La no discriminación es un derecho, no una sensación o sentimiento. Puedes sentirte discriminado y no estar siendo (legalmente) discriminado. La confusión es común, pero no por ello es aceptable. Hay expresiones que sí generan discriminación, por ejemplo: por puto no te doy trabajo, por lesbiana no te atiendo en el centro de salud.
Las palabras maricón y puñal, empleadas por un periodista contra otro periodista, no tenían la intención de generar violencia ni discriminación contra los gays. El insulto se dio en un contexto de simetría entre dos periodistas, y sus diferendos deberían haberse quedado en sus páginas (pobres de contenido, por cierto) y de cara a su audiencia. La vulgaridad y pobre léxico de los periodistas durante su intercambio de ninguna manera advierte incitación al odio o la violencia. Simplemente denota pésimo gusto.
Las ofensas o insultos basados en lamentables estereotipos pueden tener un efecto negativo en la sociedad. El papel del Estado debe ser el de buscar a través de todos los medios combatir la discriminación y el reforzamiento de estereotipos. Lo puede hacer a través de educación (sexual), derechos humanos, políticas públicas que alienten el debate e intercambio de ideas y opiniones, campañas públicas que demuestren dicho efecto negativo. Sin embargo, la Corte y el grupo de la bondad que apoyó dicha sentencia optaron por lo más dañino para una democracia que es el proscribir palabras del diccionario. Al final se prohibieron las palabras pero su uso sigue estando vigente.
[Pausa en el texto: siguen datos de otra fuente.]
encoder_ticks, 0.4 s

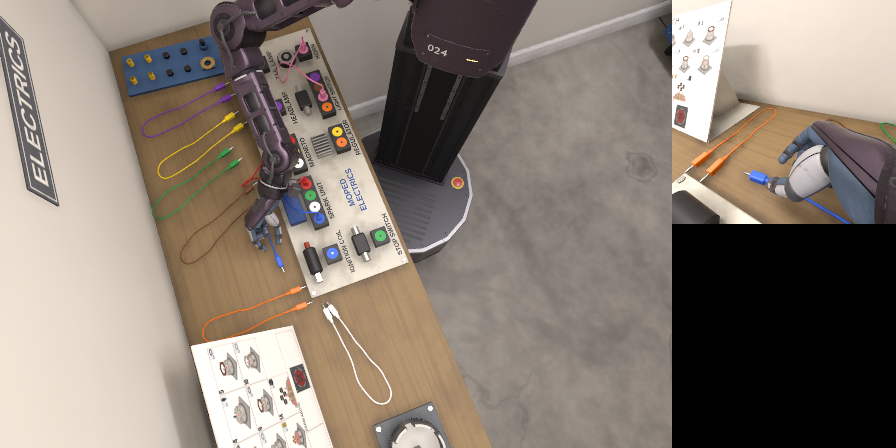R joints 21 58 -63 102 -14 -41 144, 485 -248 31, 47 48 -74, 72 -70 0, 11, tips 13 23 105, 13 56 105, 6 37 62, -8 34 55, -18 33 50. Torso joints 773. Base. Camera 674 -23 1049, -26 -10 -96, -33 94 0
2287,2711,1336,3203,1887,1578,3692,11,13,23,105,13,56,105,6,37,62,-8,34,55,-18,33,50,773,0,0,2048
En una sociedad democrática el ejercicio de ponderación entre derechos debe de ser continuo. Para ello, los tribunales tienen la función importante de nivelar el terreno entre expresiones y emisor de la expresión. Debe de garantizar el goce de todos los derechos de acuerdo a su interdependencia. Sin embargo, para una Corte, recurrir a la censura de palabras debería haber estado basado en el más alto umbral de protección y comprobado sin lugar a dudas el efecto negativo de la expresión. El análisis del contexto, intención y resultado que realizó el Ministro Zaldívar contraviene los estándares internacionales de protección a la libertad de expresión. La función de gendarme de las palabras que ofendan, lastimen o insulten que asumió la SCJN no es digna de la función democrática de un tribunal constitucional.
La función de reconocer que ciertas expresiones pueden generar odio, exclusión o violación de derechos humanos y violencia contra personas o colectivos debería ser el estándar de actuación del máximo tribunal. Todo lo que no entra en los evidentes límites legales se debe dejar para el debate público.